第11話 敬虔にして従順

『Googleは神』


 僕や川端は熱心なGoogle信者である。動画の視聴にYoutubeを利用し、目的地に行くのにGoogleマップを使い、海外旅行にストリートビューを利用し、通話にハングアウトを利用し、という感じだ。

 つまり、川端が書き残していった発音記号を、Google先生に質問するというわけだ。なんて手っ取り早いんだろう。知らないことはGoogle先生に聞け、とは(この僕自身が)よく言ったものだ。外国人の言語の発音の情報を引き出すのに役に立ってくれるとは。

 しかし、Googleに関して川端が唯一信頼しないものがある。

 それは、「Google翻訳」である。

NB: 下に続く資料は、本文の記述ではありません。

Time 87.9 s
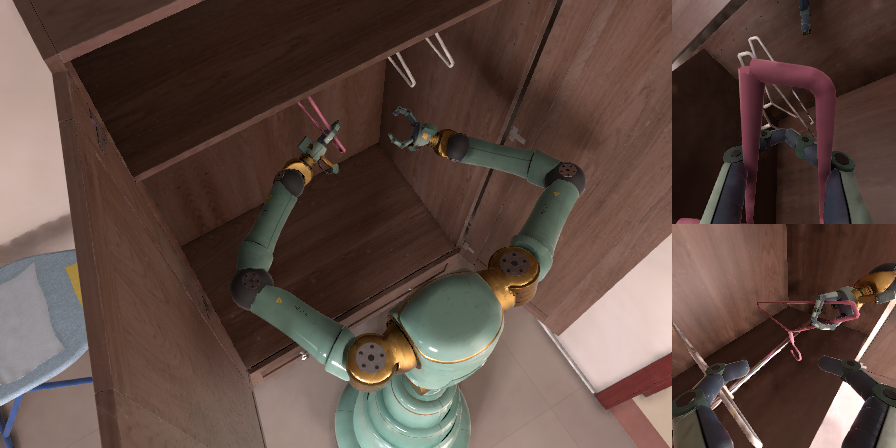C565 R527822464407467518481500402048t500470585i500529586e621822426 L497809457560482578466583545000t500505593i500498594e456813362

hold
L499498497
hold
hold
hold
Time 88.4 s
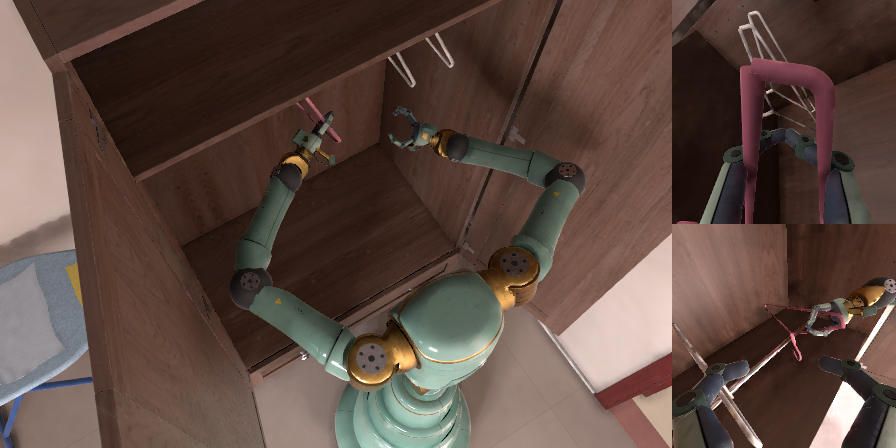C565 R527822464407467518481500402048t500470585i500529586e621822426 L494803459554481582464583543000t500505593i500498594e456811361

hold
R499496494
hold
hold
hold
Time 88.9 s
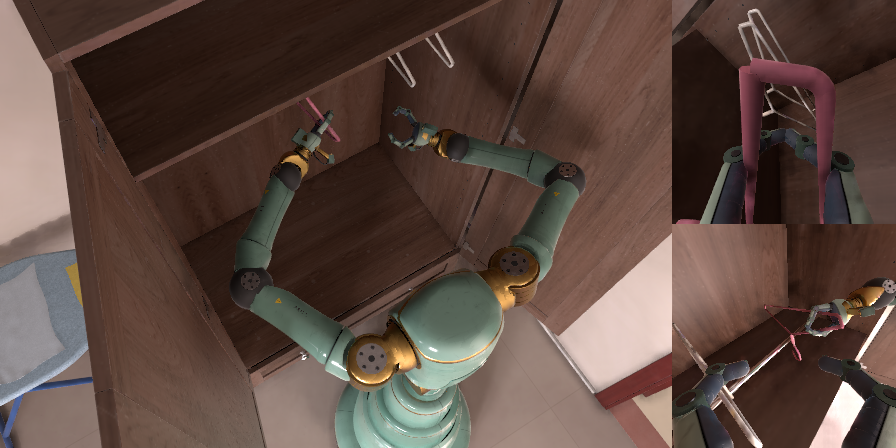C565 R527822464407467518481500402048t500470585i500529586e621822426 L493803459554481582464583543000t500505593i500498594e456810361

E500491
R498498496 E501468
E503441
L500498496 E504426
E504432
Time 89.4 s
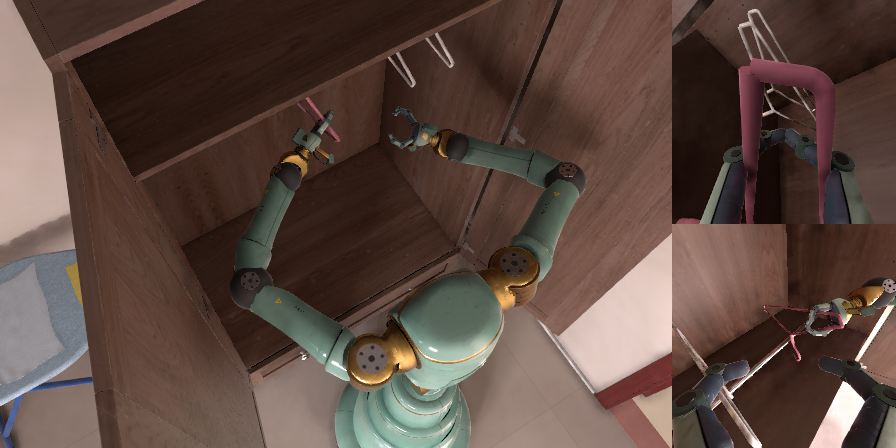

彼が言うに、Google翻訳は西洋語の間だけ、もしくは英語から何か別の言語へであればそこそこの精度を誇ってくれるのだが、まだまだ複雑な長文を一気に翻訳するには精度が足りないと。僕には専門的なことは分からないしそもそも彼の言語関連の話は耳に入れてもすぐ忘れるだけなのだが(これだけはなぜか覚えていたのだが)、なんとなく雰囲気を掴んだり語学学習には有用かもしれない、とあいつは語っていた。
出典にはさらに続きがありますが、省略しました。